> You're telling me cloudflare has to store something on my computer to let them know I passed a captcha?

Yes?

HTTP is stateless. It always has been and it always will be. If you want to pass state between page visits (like "I am logged in to account ..." or "My shopping cart contains ..." or "I solved a CAPTCHA at ..."), you need to be given, and return back to the server on subsequent requests, cookies that encapsulate that information, or encapsulate a reference to an identifier that the server can associate with that information.

This is nothing new. Like gruez said in a sibling comment; this is what session cookies do. Almost every website you ever visit will be giving you some form of session cookie.

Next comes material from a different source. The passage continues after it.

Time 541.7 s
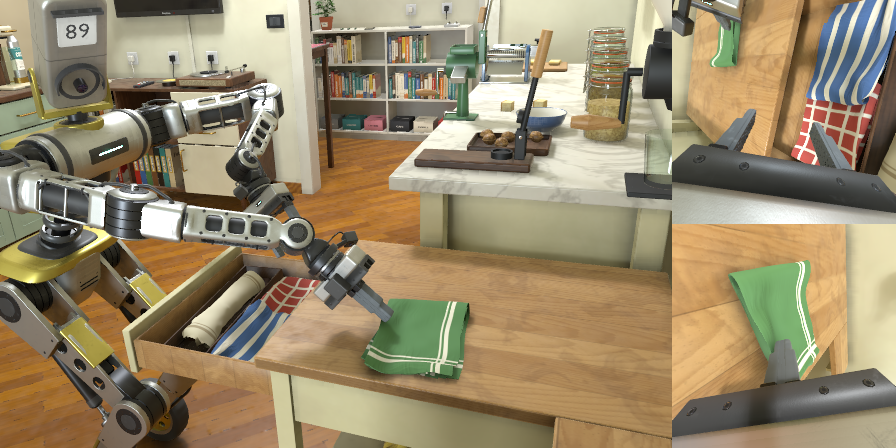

Then don't visit the site. Cloudflare is in the loop because the owner of the site wanted to buy not build a solution to the problems that Cloudflare solves. This is well within their rights and a perfectly understandable reason for Cloudflare to be there. Just as you are perfectly within your rights to object and avoid the site.

What is not within your rights is to require the site owner to build their own solution to your specs to solve those problems or to require the site owner to just live with those problems because you want to view the content.

>You're telling me cloudflare has to store something on my computer to let them know I passed a captcha?

You realize this is the same as session cookies, which are used on nearly every site, even those where you're not logging in?

>This sounds like "we only save hashed minutiae of your biometrics"

A randomly generated identifier is nowhere close to "hashed minutiae of your biometrics".